By putting a time frame on this slow decomposition, Campbell hopes to help managers rethink their ideas of old-growth forest management. "I feel that if a tree naturally grows and dies in a 200-year period, and then takes another 100 years to decompose, the natural cycle of the tree should be looked at as the longer time frame of 300 years, not the shorter 200-year period," explained Campbell.

Mount Allison geography and environmental studies chair Dr. Peter Ennals commented "Our department has been watching Lanna progressively and systematically build a sophisticated research project over the past few years, and we are very excited that she has finally received the kind of public recognition that she wholeheartedly deserves.
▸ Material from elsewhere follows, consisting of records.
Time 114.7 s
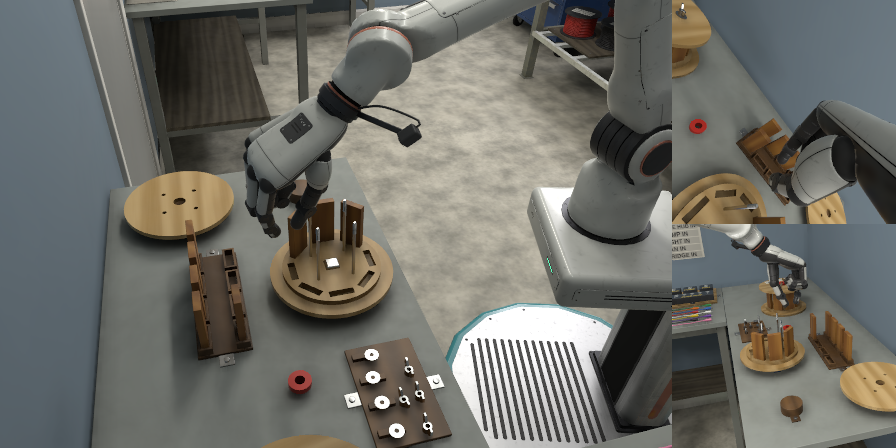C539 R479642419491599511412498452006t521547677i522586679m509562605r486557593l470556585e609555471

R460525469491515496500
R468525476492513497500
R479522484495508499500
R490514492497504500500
We are all very proud of her accomplishment, and the attention she has brought to the quality of research that is capable from our undergraduate students here at Mount Allison."

The Atlantic Geosciences Society is made up primarily of geologists and earth scientists from across Atlantic Canada. The attendees of the conference learned about the latest research from approximately 120 presentations from across Atlantic Canada, 40 of which were delivered by students. The overall winner of the oral presentation was a PhD. student from the Dalhousie University’s Earth Sciences department.